Et quand elle se troussait, faisait voler le fin tissu par-dessus ses cheveux pour paraître d’un coup en son bikini noir et luisant, la simplicité impudique de ses gestes, alors qu’à dix pas d’elle sur la plage je la regardais faire, me faisait bondir le cœur et me montrait encore plus à quel point je pouvais être transparent pour elle. Ce fut un été de merveilleuse errance dans les méandres des amours malheureuses. Des après-midis entiers allongé sur le sable, à guetter le moment où sortant du bain elle aurait cette si adorable façon de s’ébrouer, puis de saisir à pleines mains son abondante chevelure et de la tordre. Des soirs de sombre ennui à jouir de la tristesse de n’être pas aimé. D’interminables promenades solitaires peuplées de son image que je pliais à mes désirs les plus fous, dénudant ses seins naissants, remontant en caresses lentes tout au long de ses jambes, laissant sa nuque s’alanguir sur mon épaule. Des ruses dont je pimentais mes journées pour surprendre d’elle quelque instant plus intime.
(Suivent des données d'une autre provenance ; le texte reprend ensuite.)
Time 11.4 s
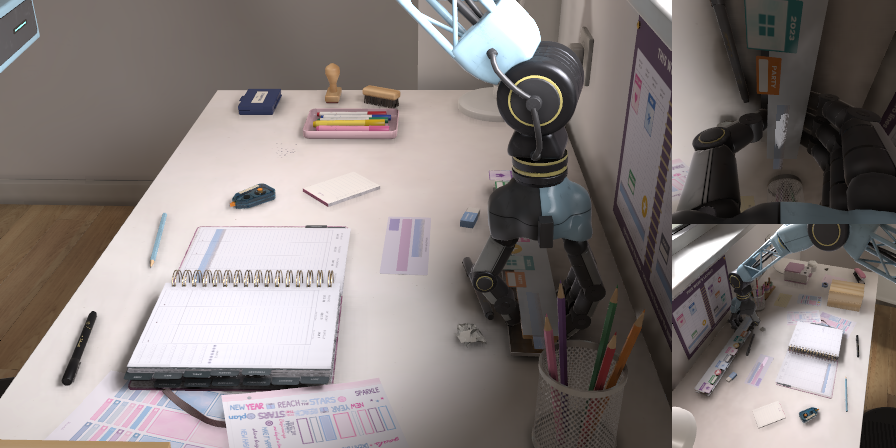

Je tirais de ce manège de si considérables bénéfices que pas une fois il ne me vint à l’esprit de m’adresser à elle, ni de lui faire connaître par l’une des mille subtilités que l’on peut utiliser pour cela l’attirance que j’avais pour elle. Le risque de voir le charme rompu eut été trop grand. Il me suffisait au fond qu’elle occupe dans la vacuité molle de cet été désoeuvré une place suffisamment crédible pour alimenter mes états d’âme.
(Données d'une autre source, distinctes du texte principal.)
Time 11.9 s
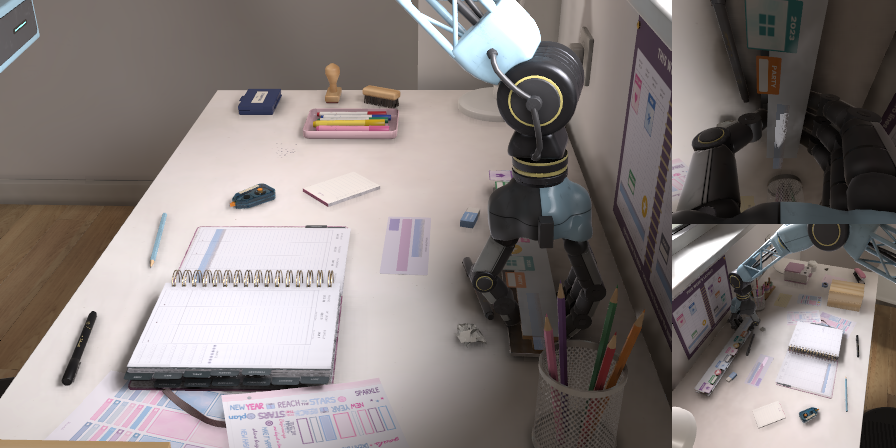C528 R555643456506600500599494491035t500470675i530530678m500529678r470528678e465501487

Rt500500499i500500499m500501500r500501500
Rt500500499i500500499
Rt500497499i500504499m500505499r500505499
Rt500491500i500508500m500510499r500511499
Elle quitta la station balnéaire où nous nous trouvions quelques jours avant moi. Je n’en éprouvais aucun regret. Au contraire j’eus le sentiment d’une libération et le soir même, ayant constaté son absence, une foule de bonnes raisons pour me débarrasser d’elle et de son image m’apparurent.Les quelques jours de vacances qu’il me restait furent également agréables : l’esprit avait retrouvé ses marques, tout était à nouveau à sa place.